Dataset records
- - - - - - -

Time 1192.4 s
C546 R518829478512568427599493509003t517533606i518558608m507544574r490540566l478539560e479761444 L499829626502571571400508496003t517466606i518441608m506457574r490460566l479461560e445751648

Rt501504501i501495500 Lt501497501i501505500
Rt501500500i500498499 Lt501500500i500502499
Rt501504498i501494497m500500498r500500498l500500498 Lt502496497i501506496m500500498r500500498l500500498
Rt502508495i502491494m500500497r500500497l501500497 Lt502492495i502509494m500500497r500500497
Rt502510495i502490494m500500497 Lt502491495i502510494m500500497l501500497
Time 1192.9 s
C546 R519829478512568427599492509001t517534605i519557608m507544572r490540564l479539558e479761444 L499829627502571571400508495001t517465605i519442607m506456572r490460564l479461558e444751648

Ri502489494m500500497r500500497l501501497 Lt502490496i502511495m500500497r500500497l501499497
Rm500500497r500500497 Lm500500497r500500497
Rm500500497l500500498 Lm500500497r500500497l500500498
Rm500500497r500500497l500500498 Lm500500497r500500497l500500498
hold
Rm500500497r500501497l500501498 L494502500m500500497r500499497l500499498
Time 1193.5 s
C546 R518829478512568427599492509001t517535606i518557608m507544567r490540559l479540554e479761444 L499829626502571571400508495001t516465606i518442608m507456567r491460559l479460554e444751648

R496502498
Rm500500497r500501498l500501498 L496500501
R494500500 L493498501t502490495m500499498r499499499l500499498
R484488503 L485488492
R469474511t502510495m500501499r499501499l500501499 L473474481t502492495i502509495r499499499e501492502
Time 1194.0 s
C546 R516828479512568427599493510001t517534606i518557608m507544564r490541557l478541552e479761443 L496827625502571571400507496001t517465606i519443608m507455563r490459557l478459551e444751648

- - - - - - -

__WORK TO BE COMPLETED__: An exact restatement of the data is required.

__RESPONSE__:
Time 1192.4 s
C546 R518829478512568427599493509003t517533606i518558608m507544574r490540566l478539560e479761444 L499829626502571571400508496003t517466606i518441608m506457574r490460566l479461560e445751648

Rt501504501i501495500 Lt501497501i501505500
Rt501500500i500498499 Lt501500500i500502499
Rt501504498i501494497m500500498r500500498l500500498 Lt502496497i501506496m500500498r500500498l500500498
Rt502508495i502491494m500500497r500500497l501500497 Lt502492495i502509494m500500497r500500497
Rt502510495i502490494m500500497 Lt502491495i502510494m500500497l501500497
Time 1192.9 s
C546 R519829478512568427599492509001t517534605i519557608m507544572r490540564l479539558e479761444 L499829627502571571400508495001t517465605i519442607m506456572r490460564l479461558e444751648

Ri502489494m500500497r500500497l501501497 Lt502490496i502511495m500500497r500500497l501499497
Rm500500497r500500497 Lm500500497r500500497
Rm500500497l500500498 Lm500500497r500500497l500500498
Rm500500497r500500497l500500498 Lm500500497r500500497l500500498
hold
Rm500500497r500501497l500501498 L494502500m500500497r500499497l500499498
Time 1193.5 s
C546 R518829478512568427599492509001t517535606i518557608m507544567r490540559l479540554e479761444 L499829626502571571400508495001t516465606i518442608m507456567r491460559l479460554e444751648

R496502498
Rm500500497r500501498l500501498 L496500501
R494500500 L493498501t502490495m500499498r499499499l500499498
R484488503 L485488492
R469474511t502510495m500501499r499501499l500501499 L473474481t502492495i502509495r499499499e501492502
Time 1194.0 s
C546 R516828479512568427599493510001t517534606i518557608m507544564r490541557l478541552e479761443 L496827625502571571400507496001t517465606i519443608m507455563r490459557l478459551e444751648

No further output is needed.